Vengono infine formulate considerazioni sulla prospettata necessità di rinvio delle questioni pregiudiziali alla Corte di giustizia ai sensi dell’art. 267 TFUE.  La richiesta di regolamento preventivo di giurisdizione, finalizzata alla dichiarazione di difetto assoluto di giurisdizione nazionale e, più specificamente, di giurisdizione della Corte dei conti, è subordinata dal ricorrente alla richiesta di rinvio pregiudiziale alla Corte di giustizia ai sensi dell'art. 267 TFUE affinché quest'ultima possa statuire sulle questioni esegetiche sollevate nel ricorso. Il ricorrente ha formulato infatti sette quesiti pregiudiziali interpretativi che vertono sui diversi aspetti del diritto dell'Unione e che a suo parere sono meritevoli di rinvio pregiudiziale.

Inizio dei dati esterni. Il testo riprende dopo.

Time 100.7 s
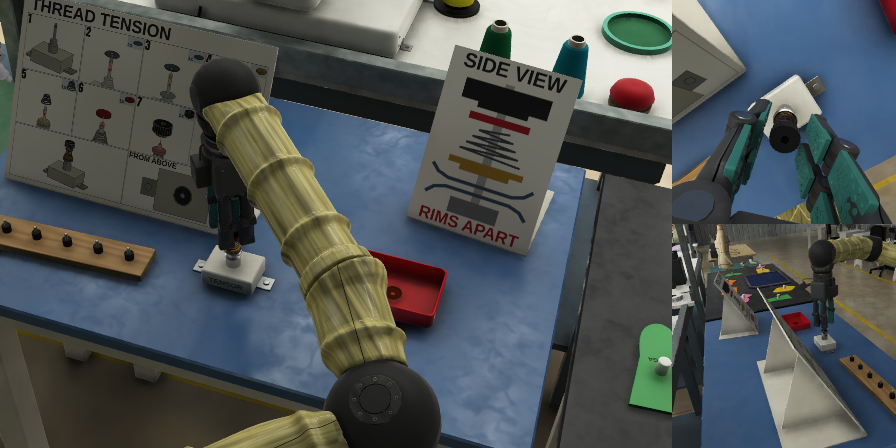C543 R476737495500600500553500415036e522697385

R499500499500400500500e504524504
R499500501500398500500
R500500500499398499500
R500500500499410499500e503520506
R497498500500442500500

In proposito, la Commissione desidera evidenziare che nessuna delle domande formulate dal ricorrente è suscettibile di legittimare il ricorso al meccanismo previsto dall'art. 267 TFUE, per mancanza dei presupposti essenziali inerenti a tale disposizione come interpretata dalla consolidata giurisprudenza della Corte di giustizia.
La Commissione sostiene quindi non sussistere l’obbligo della Corte di Cassazione di accogliere la richiesta di rinvio pregiudiziale.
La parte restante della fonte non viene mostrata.